The current constitutional crisis is also important because it threatens the stability of Guatemala’s post-war democracy and because it may embolden corrupt regimes elsewhere. If Morales persists in overriding the Constitutional Court, this will undermine the very institutions that CICIG has sought to strengthen. It could lead to additional authoritarian measures by the executive, open conflict between state agencies, and a menacing climate for general elections in June. This threat has brought thousands into the streets to protest Morales’ actions and support CICIG, while smaller numbers demonstrate to support Morales. Polls show a strong majority (69 percent) of Guatemalans support CICIG, but it remains to be seen whether pro-CICIG sentiment will be strong and organized enough to compel Morales to reverse course.

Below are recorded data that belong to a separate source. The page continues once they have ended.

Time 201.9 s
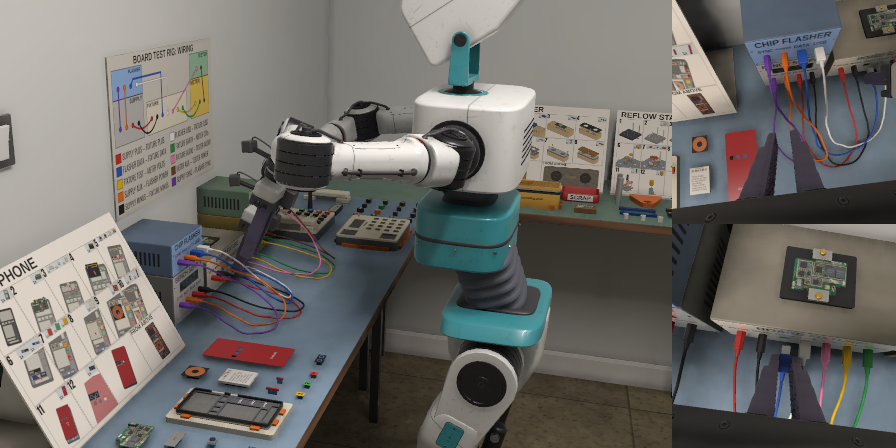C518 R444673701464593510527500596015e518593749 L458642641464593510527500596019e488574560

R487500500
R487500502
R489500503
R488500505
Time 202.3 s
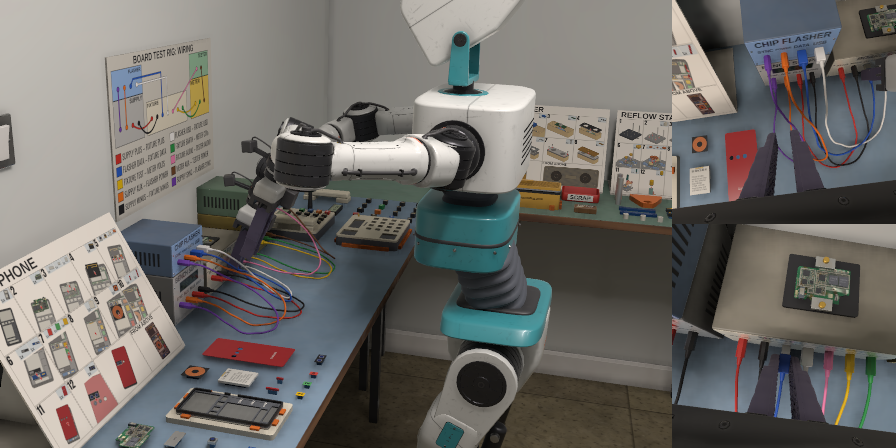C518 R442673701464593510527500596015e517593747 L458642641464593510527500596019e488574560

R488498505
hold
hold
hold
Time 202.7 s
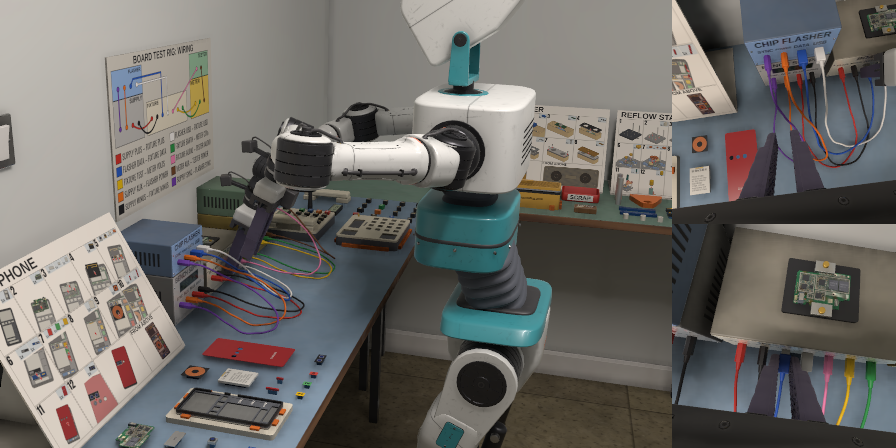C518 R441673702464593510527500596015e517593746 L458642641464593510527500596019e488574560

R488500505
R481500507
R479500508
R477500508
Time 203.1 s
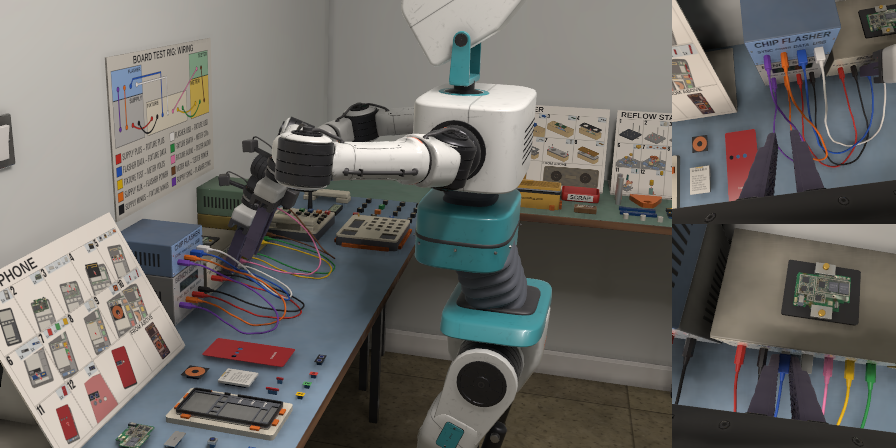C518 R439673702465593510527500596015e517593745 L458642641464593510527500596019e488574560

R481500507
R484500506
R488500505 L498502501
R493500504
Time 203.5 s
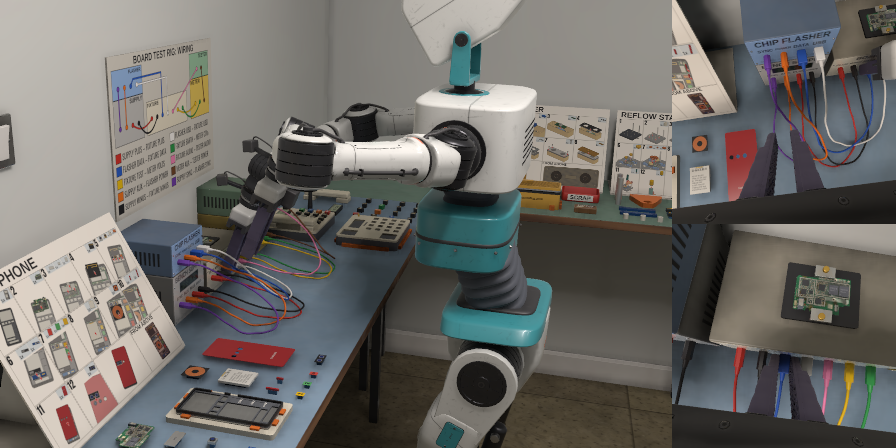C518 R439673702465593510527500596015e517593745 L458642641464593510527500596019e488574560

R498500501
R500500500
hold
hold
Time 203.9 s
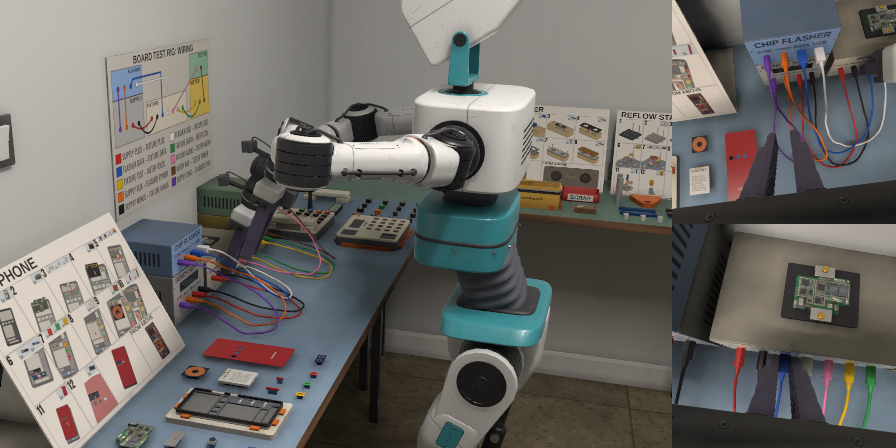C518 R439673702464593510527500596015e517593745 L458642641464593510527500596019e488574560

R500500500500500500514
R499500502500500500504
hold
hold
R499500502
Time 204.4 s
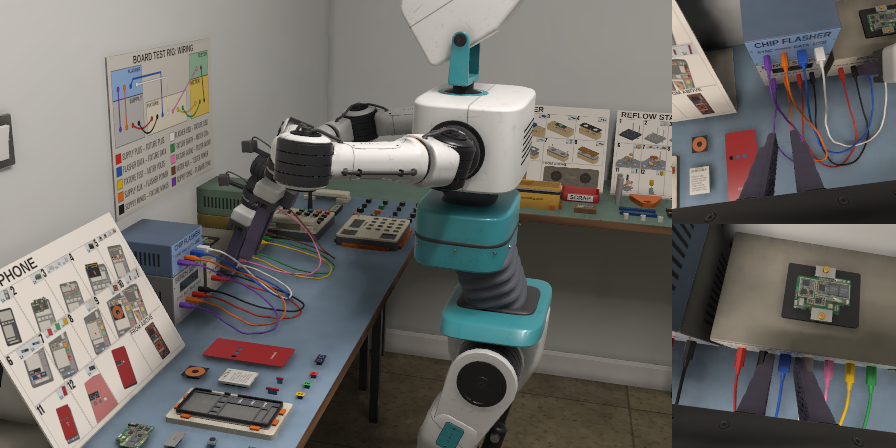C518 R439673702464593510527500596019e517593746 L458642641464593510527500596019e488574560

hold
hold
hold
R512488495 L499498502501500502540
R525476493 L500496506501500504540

Paradoxically, CICIG’s experience bodes both well and ill for future international efforts to fight impunity and corruption. CICIG’s hybrid approach had the advantage of striking blows against the highest levels of corrupt elites and of incorporating and strengthening national institutions. However, its strategies and its mandate also made the mission politically vulnerable to an executive willing to use authoritarian methods to stymie those same institutions. CICIG’s prosecutorial approach led to its noted successes, yet critics say an approach that does not heed political calculation in preparing sensitive cases may be unsustainable if international diplomatic support waivers. The political risks of CICIG’s campaign finance prosecutions were clear; yet it was just as clear that breaking the tradition of dirty money in campaign finance was central to any long-term strategy to defeat the existing system of impunity.

One lesson is that if the international community is serious about cracking an exclusionary system of governance backed by a corrupt political-economic elite, it must be prepared to provide consistent, materially significant pressures to protect the agents of change. If such support is lacking, the contradictions between an anti-impunity commission based on cooperation between international and domestic actors, and the threats such a commission poses to powerful domestic actors, may be insurmountable. For CICIG and similar efforts to succeed, consistent and convincing domestic and external support will likely be required.

William D. Stanley is a Professor and Director of the Latin American and Iberian Institute at the University of New Mexico. Chuck T. Call is Associate Professor of International Relations at American University’s School of International Service.